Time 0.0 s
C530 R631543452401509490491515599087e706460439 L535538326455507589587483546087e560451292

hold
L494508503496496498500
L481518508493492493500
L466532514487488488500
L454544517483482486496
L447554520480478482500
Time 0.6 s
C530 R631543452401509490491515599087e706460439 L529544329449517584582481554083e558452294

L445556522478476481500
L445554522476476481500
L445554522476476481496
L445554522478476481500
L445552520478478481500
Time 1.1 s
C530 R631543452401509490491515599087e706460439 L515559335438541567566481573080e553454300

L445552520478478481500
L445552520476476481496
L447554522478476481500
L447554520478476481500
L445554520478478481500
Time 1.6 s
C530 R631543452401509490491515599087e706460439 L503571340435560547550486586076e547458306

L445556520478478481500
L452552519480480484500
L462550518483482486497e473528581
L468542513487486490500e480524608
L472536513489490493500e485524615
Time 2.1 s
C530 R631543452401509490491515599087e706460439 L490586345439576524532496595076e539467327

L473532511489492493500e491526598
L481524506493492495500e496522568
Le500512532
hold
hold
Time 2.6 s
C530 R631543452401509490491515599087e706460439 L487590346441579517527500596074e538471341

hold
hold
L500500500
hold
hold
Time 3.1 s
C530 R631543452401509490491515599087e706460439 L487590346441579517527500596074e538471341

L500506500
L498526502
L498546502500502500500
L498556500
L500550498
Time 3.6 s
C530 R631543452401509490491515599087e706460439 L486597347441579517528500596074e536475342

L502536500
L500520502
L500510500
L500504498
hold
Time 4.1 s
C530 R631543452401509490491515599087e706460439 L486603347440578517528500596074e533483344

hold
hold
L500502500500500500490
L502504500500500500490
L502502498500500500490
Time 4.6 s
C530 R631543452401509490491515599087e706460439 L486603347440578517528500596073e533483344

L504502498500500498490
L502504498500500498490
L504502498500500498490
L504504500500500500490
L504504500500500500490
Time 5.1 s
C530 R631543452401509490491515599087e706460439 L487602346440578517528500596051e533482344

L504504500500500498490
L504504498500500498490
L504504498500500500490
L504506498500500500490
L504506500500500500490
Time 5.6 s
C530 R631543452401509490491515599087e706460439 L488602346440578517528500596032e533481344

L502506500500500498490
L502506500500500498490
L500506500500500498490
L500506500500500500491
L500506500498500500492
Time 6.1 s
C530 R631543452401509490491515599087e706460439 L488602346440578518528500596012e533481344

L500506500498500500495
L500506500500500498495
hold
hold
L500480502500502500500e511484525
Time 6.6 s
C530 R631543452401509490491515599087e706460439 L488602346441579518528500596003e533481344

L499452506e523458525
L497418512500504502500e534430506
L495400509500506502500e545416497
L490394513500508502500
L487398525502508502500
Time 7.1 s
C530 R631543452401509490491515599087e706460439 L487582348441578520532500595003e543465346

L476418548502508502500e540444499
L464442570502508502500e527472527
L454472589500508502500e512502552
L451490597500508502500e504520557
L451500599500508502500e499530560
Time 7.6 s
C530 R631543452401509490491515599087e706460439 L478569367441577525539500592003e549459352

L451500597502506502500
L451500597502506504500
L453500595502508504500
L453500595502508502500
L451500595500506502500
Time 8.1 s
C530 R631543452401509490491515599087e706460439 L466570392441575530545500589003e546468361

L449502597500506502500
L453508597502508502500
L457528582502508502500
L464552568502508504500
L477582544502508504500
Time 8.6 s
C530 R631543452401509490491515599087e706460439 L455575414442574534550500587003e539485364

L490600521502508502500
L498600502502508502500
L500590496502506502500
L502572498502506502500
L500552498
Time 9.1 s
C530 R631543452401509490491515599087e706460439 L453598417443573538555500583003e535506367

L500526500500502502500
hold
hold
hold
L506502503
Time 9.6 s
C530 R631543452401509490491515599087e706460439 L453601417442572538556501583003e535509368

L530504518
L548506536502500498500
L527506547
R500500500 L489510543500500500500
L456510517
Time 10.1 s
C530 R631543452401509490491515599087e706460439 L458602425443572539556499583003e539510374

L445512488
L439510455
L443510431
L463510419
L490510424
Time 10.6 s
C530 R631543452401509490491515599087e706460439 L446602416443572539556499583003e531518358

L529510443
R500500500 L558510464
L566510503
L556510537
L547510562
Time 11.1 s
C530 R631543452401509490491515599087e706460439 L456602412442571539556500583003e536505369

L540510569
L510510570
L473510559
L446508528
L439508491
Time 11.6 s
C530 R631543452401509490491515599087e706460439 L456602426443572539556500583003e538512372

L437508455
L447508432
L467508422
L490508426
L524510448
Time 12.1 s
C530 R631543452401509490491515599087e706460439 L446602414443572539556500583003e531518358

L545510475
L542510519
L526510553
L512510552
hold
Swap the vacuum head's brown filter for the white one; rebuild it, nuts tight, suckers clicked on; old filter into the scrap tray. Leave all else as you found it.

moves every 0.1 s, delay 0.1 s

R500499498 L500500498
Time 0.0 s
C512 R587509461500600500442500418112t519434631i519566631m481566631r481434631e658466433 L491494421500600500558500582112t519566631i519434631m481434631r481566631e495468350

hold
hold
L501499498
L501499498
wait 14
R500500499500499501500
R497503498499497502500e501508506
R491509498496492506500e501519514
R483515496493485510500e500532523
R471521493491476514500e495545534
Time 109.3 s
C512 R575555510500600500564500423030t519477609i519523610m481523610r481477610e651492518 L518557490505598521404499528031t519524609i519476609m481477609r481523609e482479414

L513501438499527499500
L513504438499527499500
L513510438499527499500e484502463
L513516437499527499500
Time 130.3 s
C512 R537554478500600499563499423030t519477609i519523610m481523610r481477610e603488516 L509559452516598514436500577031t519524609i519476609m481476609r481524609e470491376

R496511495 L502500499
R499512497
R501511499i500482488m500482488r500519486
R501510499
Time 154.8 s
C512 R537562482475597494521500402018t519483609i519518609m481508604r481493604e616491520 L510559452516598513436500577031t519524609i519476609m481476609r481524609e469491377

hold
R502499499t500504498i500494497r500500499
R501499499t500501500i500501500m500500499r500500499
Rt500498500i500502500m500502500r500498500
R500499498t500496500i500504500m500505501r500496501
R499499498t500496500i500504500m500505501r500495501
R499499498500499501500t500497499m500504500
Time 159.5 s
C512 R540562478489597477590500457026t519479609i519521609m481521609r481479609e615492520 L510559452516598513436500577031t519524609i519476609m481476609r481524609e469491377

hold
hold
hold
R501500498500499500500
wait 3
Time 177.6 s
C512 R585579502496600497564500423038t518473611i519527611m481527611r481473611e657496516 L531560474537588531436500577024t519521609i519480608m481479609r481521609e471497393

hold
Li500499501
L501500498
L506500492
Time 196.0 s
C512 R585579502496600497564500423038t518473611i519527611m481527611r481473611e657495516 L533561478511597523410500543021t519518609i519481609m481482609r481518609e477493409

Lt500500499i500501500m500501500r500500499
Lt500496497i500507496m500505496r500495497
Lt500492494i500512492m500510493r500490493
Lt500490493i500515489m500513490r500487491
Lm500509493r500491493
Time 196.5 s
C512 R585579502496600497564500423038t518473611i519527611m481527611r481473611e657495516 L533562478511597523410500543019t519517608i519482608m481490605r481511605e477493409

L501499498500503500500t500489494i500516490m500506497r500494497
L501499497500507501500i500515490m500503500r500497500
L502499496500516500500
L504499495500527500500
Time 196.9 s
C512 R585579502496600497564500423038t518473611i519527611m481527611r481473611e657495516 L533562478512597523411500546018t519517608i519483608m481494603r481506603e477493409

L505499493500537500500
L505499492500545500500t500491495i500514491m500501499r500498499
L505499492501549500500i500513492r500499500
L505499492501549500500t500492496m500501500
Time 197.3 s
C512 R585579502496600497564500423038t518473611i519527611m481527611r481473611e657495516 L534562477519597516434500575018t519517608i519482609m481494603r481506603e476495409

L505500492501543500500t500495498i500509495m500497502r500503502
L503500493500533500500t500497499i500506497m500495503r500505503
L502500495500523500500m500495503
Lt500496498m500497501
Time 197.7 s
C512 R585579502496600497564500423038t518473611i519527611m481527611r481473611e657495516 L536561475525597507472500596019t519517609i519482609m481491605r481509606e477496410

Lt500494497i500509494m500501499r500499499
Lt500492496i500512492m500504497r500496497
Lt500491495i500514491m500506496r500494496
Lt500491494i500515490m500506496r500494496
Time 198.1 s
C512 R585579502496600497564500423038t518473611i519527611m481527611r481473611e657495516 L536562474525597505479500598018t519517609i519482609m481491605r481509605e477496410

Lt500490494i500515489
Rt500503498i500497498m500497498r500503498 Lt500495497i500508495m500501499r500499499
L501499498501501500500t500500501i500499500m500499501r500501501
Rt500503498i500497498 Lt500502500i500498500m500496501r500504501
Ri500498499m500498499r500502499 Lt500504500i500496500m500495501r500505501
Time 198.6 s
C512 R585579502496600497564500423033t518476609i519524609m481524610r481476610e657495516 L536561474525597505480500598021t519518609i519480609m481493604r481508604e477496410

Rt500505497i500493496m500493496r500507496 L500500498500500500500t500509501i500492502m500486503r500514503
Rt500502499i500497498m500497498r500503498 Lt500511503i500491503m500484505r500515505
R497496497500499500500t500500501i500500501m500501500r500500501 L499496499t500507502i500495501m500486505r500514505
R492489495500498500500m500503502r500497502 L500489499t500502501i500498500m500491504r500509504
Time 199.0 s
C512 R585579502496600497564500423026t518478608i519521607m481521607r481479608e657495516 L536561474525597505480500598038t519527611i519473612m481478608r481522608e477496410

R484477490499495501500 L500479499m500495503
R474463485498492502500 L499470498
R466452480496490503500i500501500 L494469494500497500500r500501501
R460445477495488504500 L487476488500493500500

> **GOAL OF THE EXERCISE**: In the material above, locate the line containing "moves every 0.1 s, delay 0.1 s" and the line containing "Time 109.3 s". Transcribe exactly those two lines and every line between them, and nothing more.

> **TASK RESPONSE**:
moves every 0.1 s, delay 0.1 s

R500499498 L500500498
Time 0.0 s
C512 R587509461500600500442500418112t519434631i519566631m481566631r481434631e658466433 L491494421500600500558500582112t519566631i519434631m481434631r481566631e495468350

hold
hold
L501499498
L501499498
wait 14
R500500499500499501500
R497503498499497502500e501508506
R491509498496492506500e501519514
R483515496493485510500e500532523
R471521493491476514500e495545534
Time 109.3 s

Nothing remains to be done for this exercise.